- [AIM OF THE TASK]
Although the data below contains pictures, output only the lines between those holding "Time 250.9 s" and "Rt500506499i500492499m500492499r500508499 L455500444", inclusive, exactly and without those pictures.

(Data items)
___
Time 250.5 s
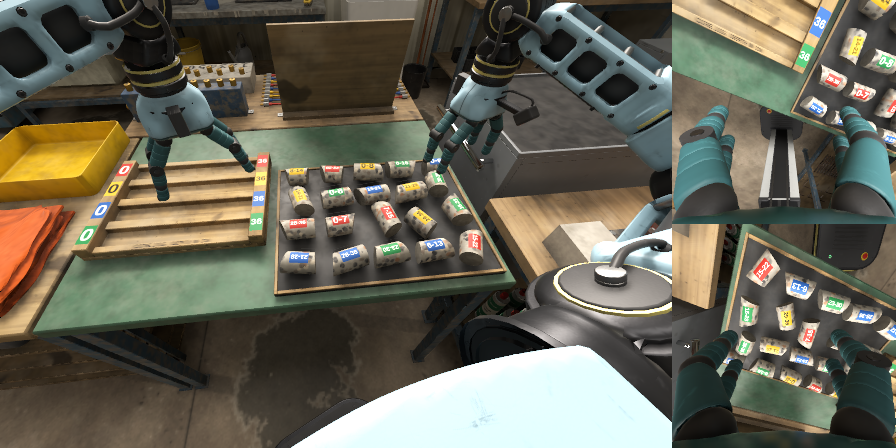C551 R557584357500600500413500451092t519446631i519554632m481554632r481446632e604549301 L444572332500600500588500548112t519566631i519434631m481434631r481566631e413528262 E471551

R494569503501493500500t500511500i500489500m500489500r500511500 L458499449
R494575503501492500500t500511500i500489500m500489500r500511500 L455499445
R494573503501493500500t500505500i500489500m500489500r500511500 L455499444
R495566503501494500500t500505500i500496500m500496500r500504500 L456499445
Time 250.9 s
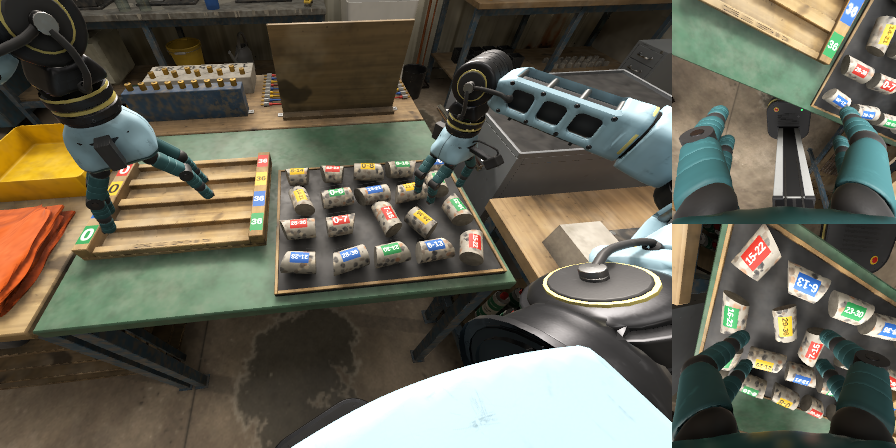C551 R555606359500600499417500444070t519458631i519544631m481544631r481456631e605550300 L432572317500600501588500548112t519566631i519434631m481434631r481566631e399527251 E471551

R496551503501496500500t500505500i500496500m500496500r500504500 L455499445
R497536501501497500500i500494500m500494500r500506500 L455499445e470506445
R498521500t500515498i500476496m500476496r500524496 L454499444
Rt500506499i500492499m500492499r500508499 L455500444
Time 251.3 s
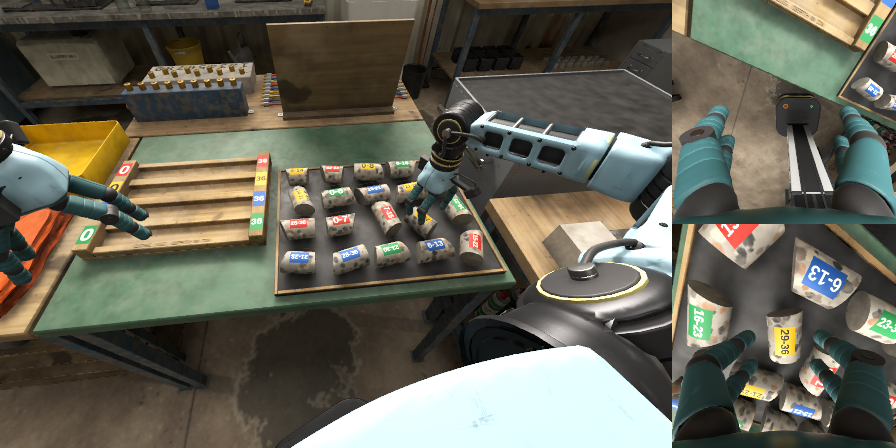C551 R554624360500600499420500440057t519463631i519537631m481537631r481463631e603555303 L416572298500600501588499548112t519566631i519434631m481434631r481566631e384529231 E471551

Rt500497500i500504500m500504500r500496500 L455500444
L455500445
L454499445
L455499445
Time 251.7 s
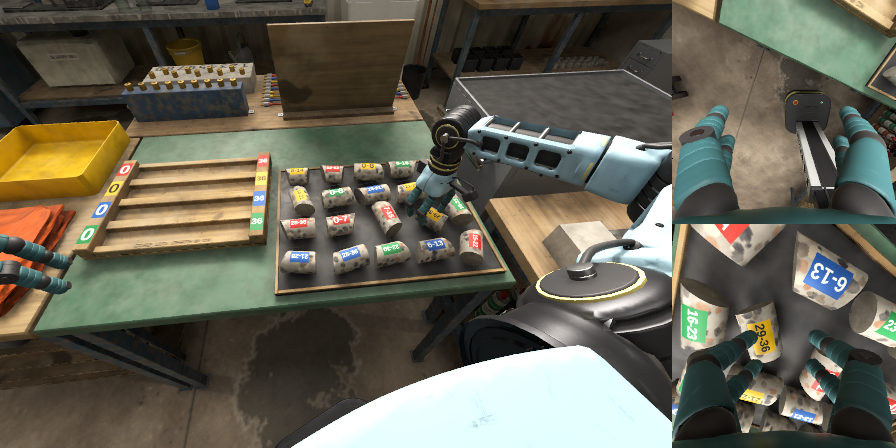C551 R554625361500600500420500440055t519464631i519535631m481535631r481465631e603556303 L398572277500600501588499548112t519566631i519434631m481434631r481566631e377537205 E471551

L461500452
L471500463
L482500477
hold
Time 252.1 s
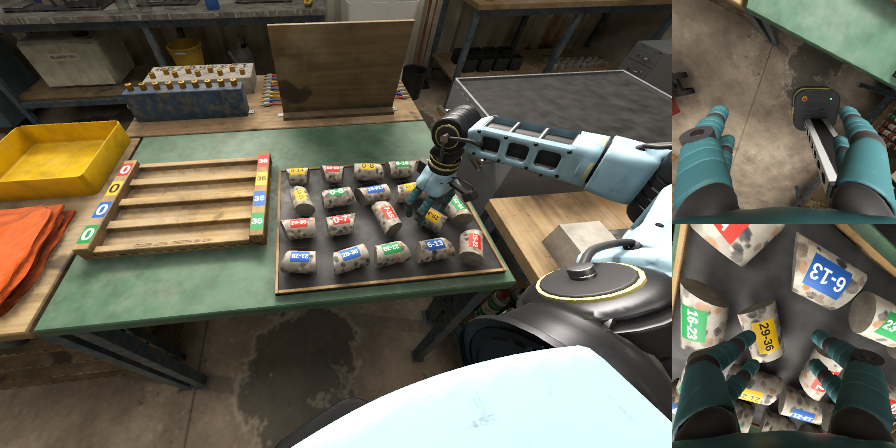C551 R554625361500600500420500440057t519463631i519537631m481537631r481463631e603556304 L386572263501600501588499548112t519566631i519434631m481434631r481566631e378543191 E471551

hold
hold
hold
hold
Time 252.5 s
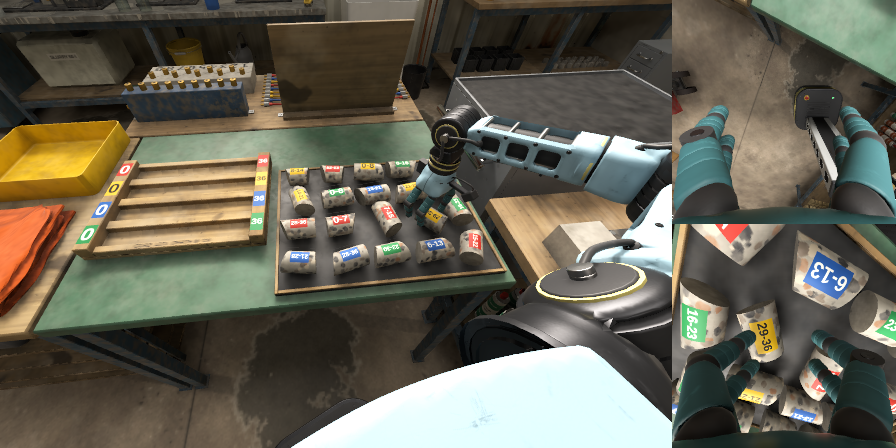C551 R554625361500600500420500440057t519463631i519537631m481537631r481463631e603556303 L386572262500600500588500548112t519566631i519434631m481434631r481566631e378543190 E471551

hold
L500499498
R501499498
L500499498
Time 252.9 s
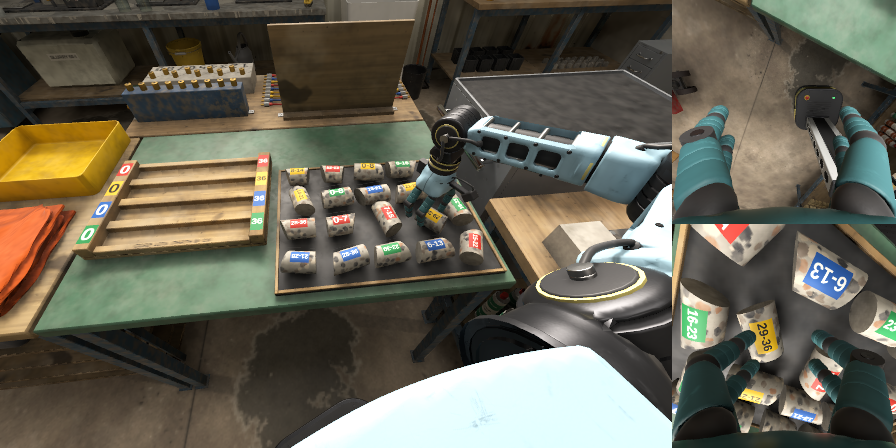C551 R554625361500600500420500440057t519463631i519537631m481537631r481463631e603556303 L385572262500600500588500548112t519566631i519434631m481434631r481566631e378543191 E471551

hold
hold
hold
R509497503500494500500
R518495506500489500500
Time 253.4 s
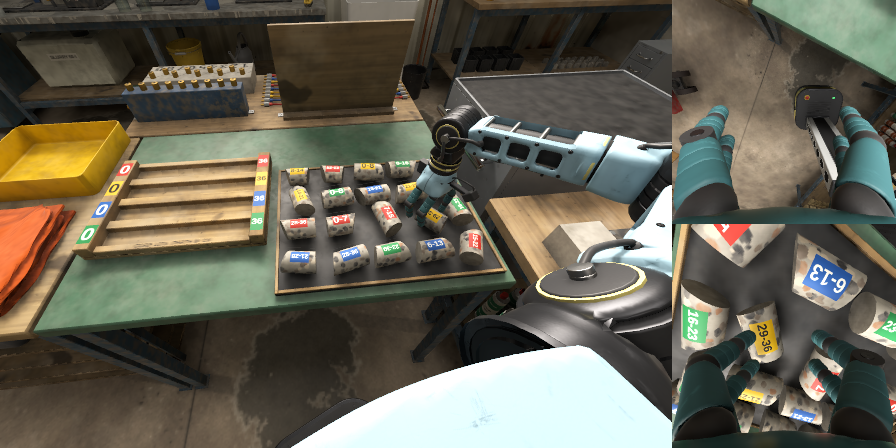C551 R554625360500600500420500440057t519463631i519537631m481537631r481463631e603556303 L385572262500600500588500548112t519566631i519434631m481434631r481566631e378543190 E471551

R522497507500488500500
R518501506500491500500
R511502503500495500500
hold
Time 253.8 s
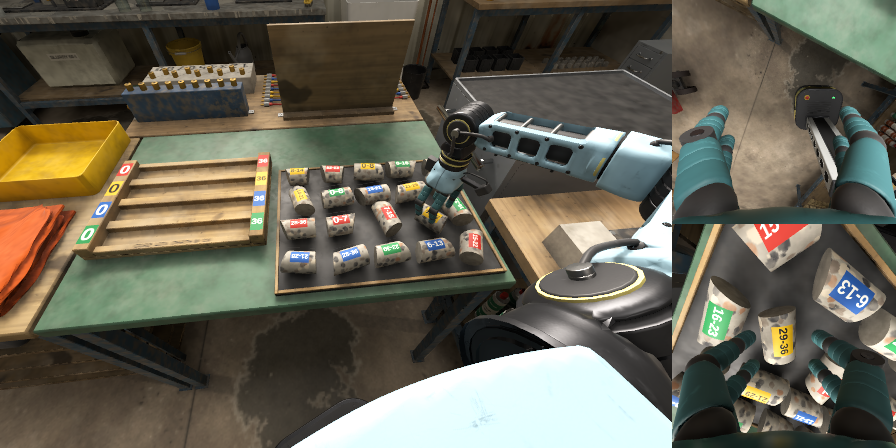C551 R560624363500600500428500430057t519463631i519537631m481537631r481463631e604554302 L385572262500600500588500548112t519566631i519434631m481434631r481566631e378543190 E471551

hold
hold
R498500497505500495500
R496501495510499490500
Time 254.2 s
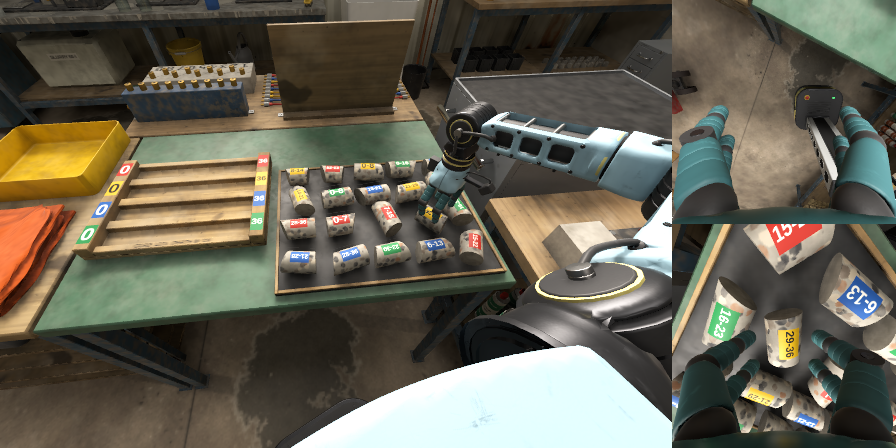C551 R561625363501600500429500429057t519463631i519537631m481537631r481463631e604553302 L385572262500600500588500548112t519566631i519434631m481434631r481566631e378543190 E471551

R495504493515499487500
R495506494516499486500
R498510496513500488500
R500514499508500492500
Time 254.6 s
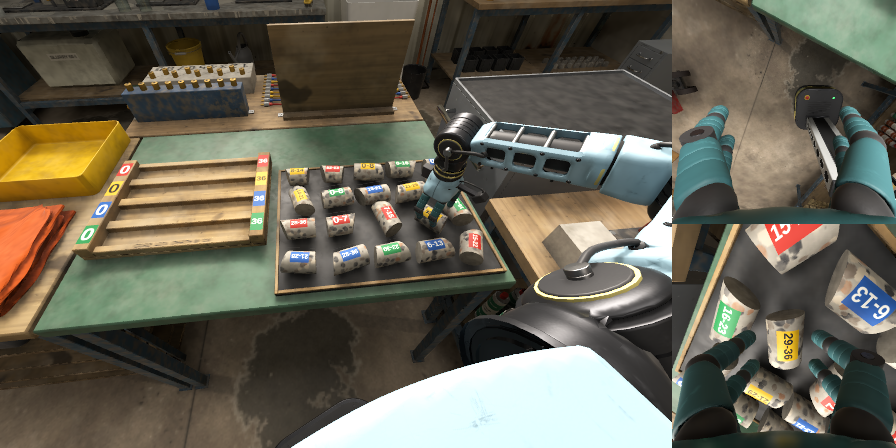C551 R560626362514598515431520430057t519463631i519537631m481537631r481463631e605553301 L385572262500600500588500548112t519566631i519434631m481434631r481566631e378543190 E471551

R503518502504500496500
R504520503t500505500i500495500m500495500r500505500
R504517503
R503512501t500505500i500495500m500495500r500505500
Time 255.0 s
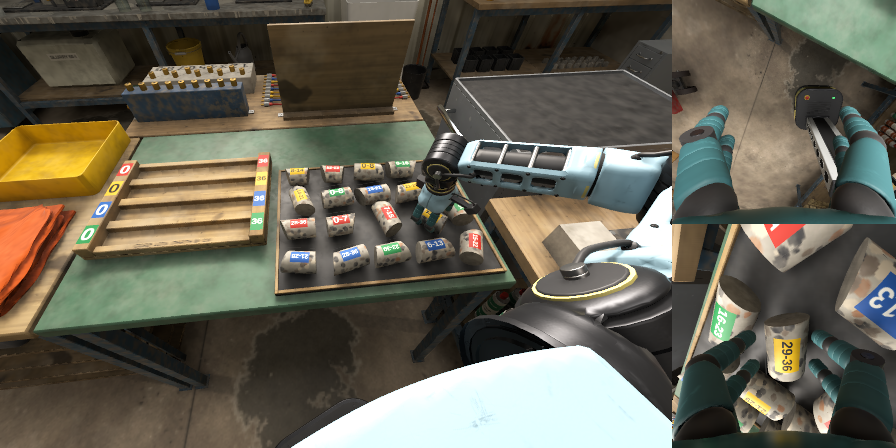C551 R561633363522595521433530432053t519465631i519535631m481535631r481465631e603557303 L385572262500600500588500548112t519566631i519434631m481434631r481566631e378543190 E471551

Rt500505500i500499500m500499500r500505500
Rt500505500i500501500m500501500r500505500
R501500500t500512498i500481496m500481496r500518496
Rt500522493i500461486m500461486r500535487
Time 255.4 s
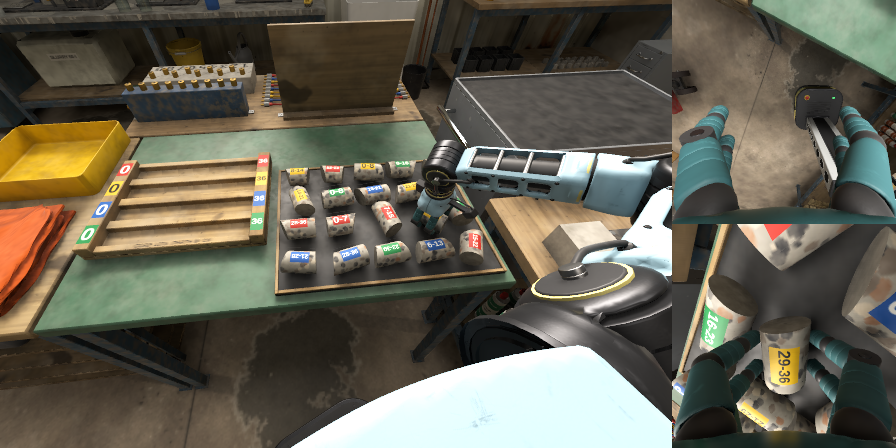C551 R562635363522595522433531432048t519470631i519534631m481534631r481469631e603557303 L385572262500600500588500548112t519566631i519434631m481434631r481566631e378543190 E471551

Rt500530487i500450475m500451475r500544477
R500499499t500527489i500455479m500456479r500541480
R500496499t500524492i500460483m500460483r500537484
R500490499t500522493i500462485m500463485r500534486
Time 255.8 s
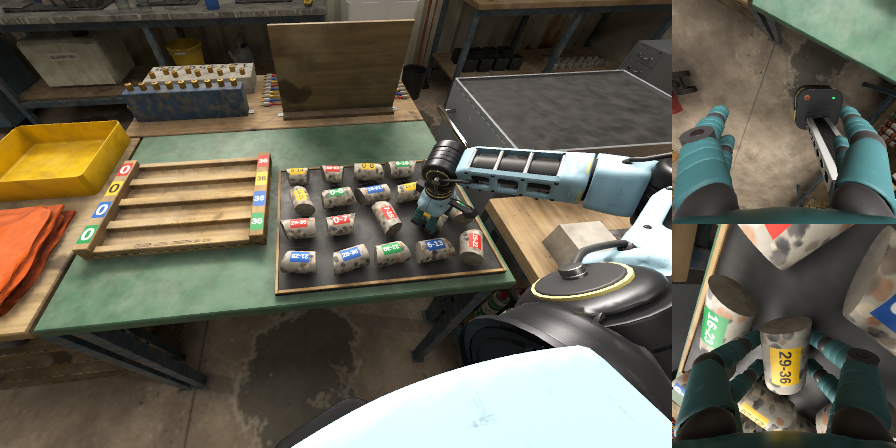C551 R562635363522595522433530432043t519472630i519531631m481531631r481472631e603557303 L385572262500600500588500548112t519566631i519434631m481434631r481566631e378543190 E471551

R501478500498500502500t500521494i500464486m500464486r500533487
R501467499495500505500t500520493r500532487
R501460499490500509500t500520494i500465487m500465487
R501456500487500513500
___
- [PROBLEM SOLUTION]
Time 250.9 s
C551 R555606359500600499417500444070t519458631i519544631m481544631r481456631e605550300 L432572317500600501588500548112t519566631i519434631m481434631r481566631e399527251 E471551

R496551503501496500500t500505500i500496500m500496500r500504500 L455499445
R497536501501497500500i500494500m500494500r500506500 L455499445e470506445
R498521500t500515498i500476496m500476496r500524496 L454499444
Rt500506499i500492499m500492499r500508499 L455500444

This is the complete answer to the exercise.